Schon bald war Cery außer Atem, seine Brust schmerzte, und seine Beine wurden unsicher. Er fiel etwas hinter Gol zurück, der jedoch nach einer Weile seine Schritte verlangsamte und sich umschaute. Er wartete auf Cery, aber die Falte zwischen seinen Brauen glättete sich nicht, und er bewegte sich auch nicht, als Cery ihn einholte.
»Wo ist Anyi?«
Cery verspürte einen heftigen Stich. Er fuhr herum und sah nur Dunkelheit hinter ihnen.
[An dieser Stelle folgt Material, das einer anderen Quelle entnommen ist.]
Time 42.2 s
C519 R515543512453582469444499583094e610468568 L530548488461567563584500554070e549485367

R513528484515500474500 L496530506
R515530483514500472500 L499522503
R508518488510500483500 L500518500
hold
»Ich bin hier«, erklang eine leise Stimme. »Ich bin stehen geblieben, um festzustellen, ob ich unsere Verfolger hören kann.« Ihre Miene war grimmig. »Sie folgen uns tatsächlich. Und es ist eindeutig mehr als nur einer.« Sie winkte die beiden Männer weiter. »Vorwärts. Sie sind nicht weit hinter uns.«
Gol stürmte wieder los, und Cery folgte ihm. Der massige Mann gab ein noch schnelleres Tempo vor. Er wählte eine gewundene Route, aber sie schüttelten ihre Verfolger nicht ab – was die Vermutung nahelegte, dass sie die Tunnel genauso gut kannten wie er und Cery. Gol kam den Tunneln der Gilde näher, doch wer immer ihnen folgte, war offensichtlich nicht hinreichend eingeschüchtert von Magiern, um von seiner Beute abzulassen.
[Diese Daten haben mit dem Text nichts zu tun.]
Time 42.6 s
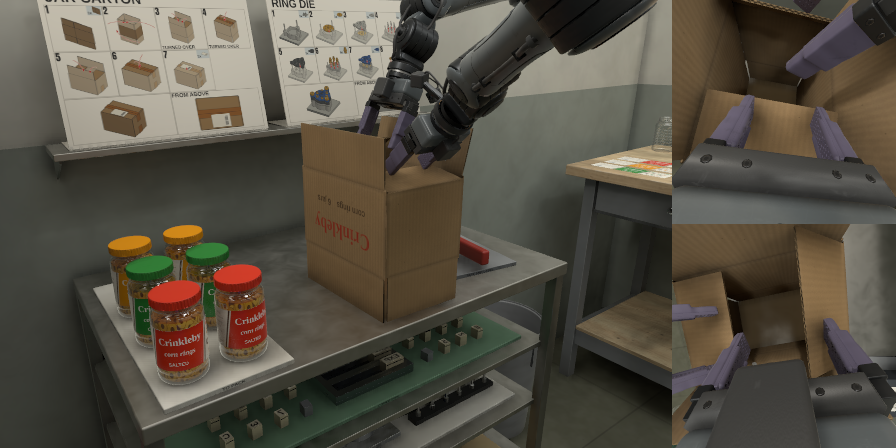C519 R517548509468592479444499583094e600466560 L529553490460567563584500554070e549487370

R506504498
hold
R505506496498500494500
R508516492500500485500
Sie näherten sich dem geheimen Eingang in die Tunnel unter der Gilde. Sie werden es nicht wagen, mir dorthin zu folgen. Es sei denn, sie wussten nicht, wohin die Gänge führten. Wenn sie uns folgen, werden sie feststellen, dass die Gilde ihre unterirdischen Wege unbewacht lässt. Was bedeutete, dass Skellin es ebenfalls erfahren würde. Ich werde nicht nur nie wieder über diesen Weg fliehen können, ich werde auch die Gilde alarmieren müssen. Sie wird die Tunnel zuschütten lassen, und dann wird unser sicherster Weg zu Sonea und Lilia versperrt sein.
Er betrachtete die Gildetunnel als die letztmögliche Fluchtroute. Wenn es eine Alternative gegeben hätte …
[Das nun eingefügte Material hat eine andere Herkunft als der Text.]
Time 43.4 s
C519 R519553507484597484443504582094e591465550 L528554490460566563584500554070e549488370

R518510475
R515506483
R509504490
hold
Als sie noch etwa zwanzig Schritt vom Eingang zu den Gildetunneln entfernt waren, hörten sie hinter sich ihre Verfolger. Sie waren ihnen zu dicht auf den Fersen – es blieb keine Zeit mehr, die Geheimtür zu öffnen, bevor sie sie einholten. Als Gol langsamer wurde, um sich zu Cery umzudrehen – die Augenbrauen zu einer stummen Frage hochgezogen –, schlüpfte Cery an ihm vorbei und schlug eine neue Richtung ein.